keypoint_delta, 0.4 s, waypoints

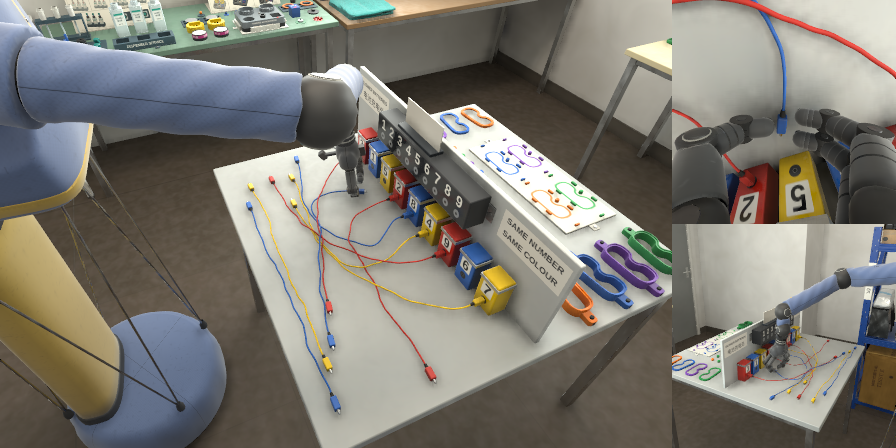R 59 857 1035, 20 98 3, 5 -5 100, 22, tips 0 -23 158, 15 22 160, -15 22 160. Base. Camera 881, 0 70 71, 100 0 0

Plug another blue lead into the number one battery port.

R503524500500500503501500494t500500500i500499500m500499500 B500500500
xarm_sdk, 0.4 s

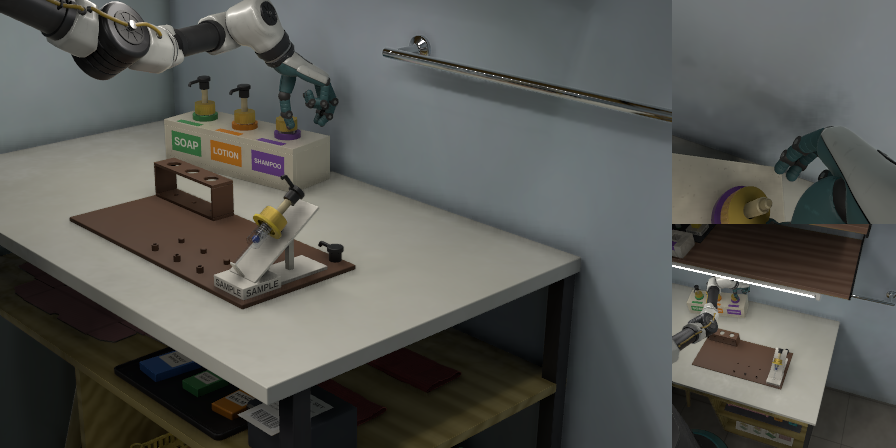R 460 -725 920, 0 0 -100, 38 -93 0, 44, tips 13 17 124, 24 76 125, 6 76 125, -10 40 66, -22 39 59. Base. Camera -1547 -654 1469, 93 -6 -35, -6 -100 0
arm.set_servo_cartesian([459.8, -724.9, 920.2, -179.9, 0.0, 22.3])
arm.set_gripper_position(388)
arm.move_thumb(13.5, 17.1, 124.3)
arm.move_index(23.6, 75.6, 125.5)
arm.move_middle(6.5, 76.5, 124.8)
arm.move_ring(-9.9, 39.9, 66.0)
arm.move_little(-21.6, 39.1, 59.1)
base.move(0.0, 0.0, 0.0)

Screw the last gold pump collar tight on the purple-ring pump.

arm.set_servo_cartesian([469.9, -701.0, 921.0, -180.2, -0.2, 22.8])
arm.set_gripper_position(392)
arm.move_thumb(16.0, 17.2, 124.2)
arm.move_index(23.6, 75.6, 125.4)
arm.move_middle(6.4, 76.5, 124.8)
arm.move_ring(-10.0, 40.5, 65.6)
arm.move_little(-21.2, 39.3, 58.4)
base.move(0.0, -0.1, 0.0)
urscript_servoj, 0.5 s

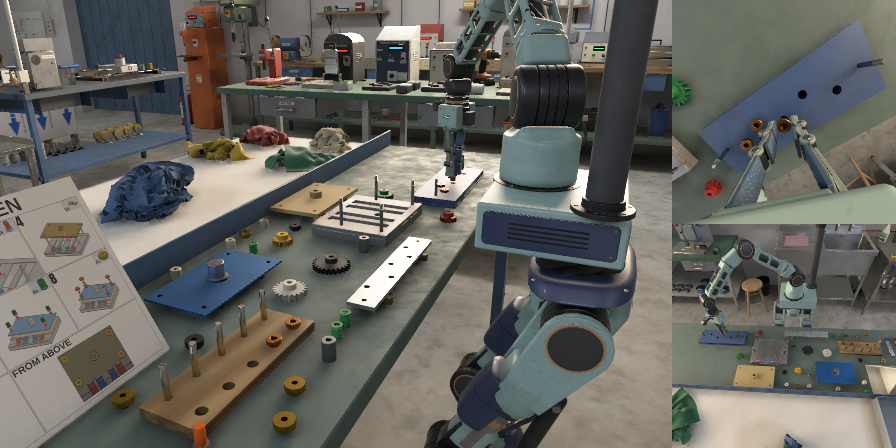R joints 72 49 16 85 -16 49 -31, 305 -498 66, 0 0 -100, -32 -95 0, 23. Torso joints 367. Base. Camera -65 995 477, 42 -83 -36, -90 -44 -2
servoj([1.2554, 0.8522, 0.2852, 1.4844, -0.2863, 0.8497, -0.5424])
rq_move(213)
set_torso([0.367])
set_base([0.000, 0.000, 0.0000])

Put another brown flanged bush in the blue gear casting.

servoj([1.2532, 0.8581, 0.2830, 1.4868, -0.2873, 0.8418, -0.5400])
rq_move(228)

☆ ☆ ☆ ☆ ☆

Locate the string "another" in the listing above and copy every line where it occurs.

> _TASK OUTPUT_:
Plug another blue lead into the number one battery port.
Put another brown flanged bush in the blue gear casting.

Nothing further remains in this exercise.